The Workers’ Republic, May
1901.
Reprinted in Red Banner, No.17 (PO Box 6587,
Dublin 6).
Transcribed by Aindrias Ó Cathasaigh.
Marked up by Einde O’Callaghan for the Marxists’
Internet Archive.
Socialists are always accused of trying to create ill feeling, to bring about a class struggle, to “set class against class”. Of course, the real fact is, we only point out what already exists, analysing the political and industrial institutions under which we live and critically noting the forces which produce them in any given phase. The necessary result of our analysis is to discover that the very basis of Society today is a struggle between two classes, the Landlord and Capitalist who own all the means of production, and the propertyless class who are only allowed to use and operate these means of life when it suits the convenience or interest of members of the other class to allow them.
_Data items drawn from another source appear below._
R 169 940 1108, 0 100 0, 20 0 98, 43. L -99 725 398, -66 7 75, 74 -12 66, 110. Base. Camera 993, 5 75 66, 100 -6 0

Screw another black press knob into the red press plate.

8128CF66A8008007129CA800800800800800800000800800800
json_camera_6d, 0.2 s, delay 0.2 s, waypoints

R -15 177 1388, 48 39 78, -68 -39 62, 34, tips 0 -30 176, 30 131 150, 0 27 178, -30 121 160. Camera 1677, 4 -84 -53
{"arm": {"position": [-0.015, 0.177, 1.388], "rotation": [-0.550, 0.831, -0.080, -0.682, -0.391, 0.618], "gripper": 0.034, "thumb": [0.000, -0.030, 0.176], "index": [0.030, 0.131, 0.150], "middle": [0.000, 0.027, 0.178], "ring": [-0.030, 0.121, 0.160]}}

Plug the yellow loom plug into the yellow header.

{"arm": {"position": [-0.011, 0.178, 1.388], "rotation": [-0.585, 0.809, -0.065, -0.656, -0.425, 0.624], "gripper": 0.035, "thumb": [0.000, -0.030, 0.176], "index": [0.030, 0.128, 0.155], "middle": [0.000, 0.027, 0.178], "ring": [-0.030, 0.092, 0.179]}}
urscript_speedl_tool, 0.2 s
The average worker has no clear, reasoned out knowledge of this, but he has a more or less dim perception of the fact borne in upon his slow intellect through the channel of his daily experience of the struggle for life. His masters who are interested in keeping him in that plentiful lack of knowledge are always careful to raise the cry “Capital and labour are brothers” and don’t “set class against class”. Armed thus, mentally, with the illogical rot preached to him by his fleecers the “man in the street” regards the Socialist as, well – perhaps right enough, but rather “extreme”. We Socialist workers who know the tricks by which our fellows are deceived and kept in subjection are filled with disgust, mingled with pity.
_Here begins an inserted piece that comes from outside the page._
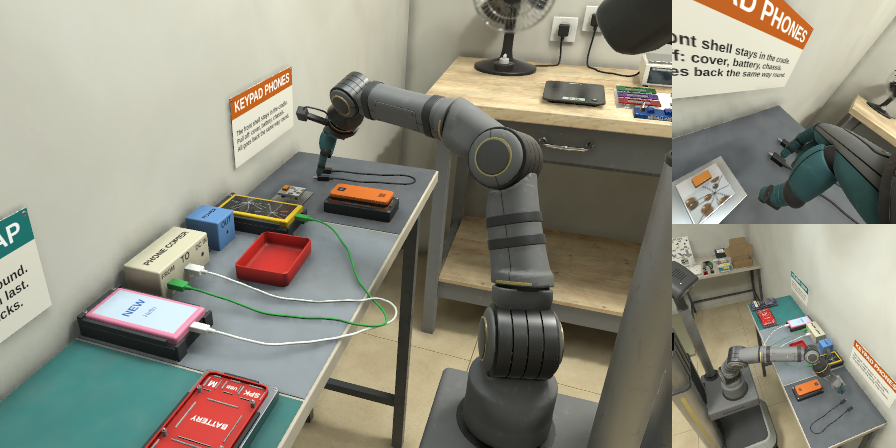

We have always proclaimed that, while the worker is not class-conscious – that is, knowing and understanding his class subjection and its cause, and therefore knowing and understanding his class interest in overthrowing the institutions which keep him so – it is not so with the landlord and capitalist. They, as a rule, are thoroughly class-conscious and in all their measures never lose sight of the cardinal principle of the class struggle. While the average worker makes a great show of having nothing much to do with politics, the other class have calculated to a nicety its exact value not merely to their whole class, but even to each of their sections. All government is therefore class government; and that the middle-class and aristocratic swindlers who hold the reins of political power know it is amply proved by the following extracts from speeches. Thus Lord Rosebery [1], addressing the Wolverhampton Chamber of Commerce:–
“He was one of those who held chambers of commerce in the highest respect. In the first place they focussed the opinion of a great and governing class – a class which had governed Great Britain in the past, and which he was not prepared to say did not govern it in the present.”
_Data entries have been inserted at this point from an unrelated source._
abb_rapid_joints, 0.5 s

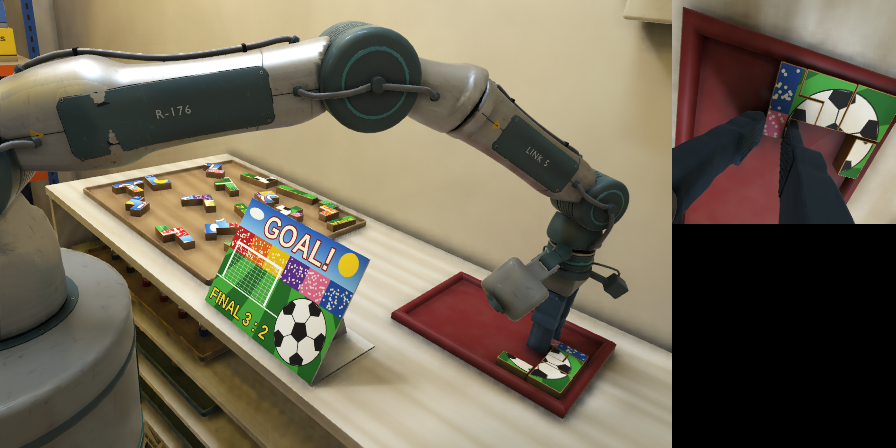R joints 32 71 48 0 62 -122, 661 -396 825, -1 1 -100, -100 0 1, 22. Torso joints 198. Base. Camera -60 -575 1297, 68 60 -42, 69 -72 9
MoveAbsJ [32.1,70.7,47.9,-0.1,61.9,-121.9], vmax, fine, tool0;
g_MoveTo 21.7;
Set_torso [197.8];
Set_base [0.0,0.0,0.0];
But the Socialist is so extreme. He sets class against class.
Mr McNeill moved a resolution in the House of Commons condemning the holding of company directorships by members of the government and Mr C. Bannerman supported him. Thus spoke Mr Balfour in reply:
“I do not profess to know in what the right honourable gentleman has his money invested, but, if he has it invested in anything in this country, there is scarcely a piece of legislation passed through this house that does not affect his interests either directly or indirectly.” [2]
But the Socialist is so extreme. He talks of capitalist government.
1. Former Liberal prime minister of Britain.
2. A.J. Balfour was Britain’s Tory prime minister at this time; Henry Campbell-Bannerman led the Liberal opposition before succeeding Balfour.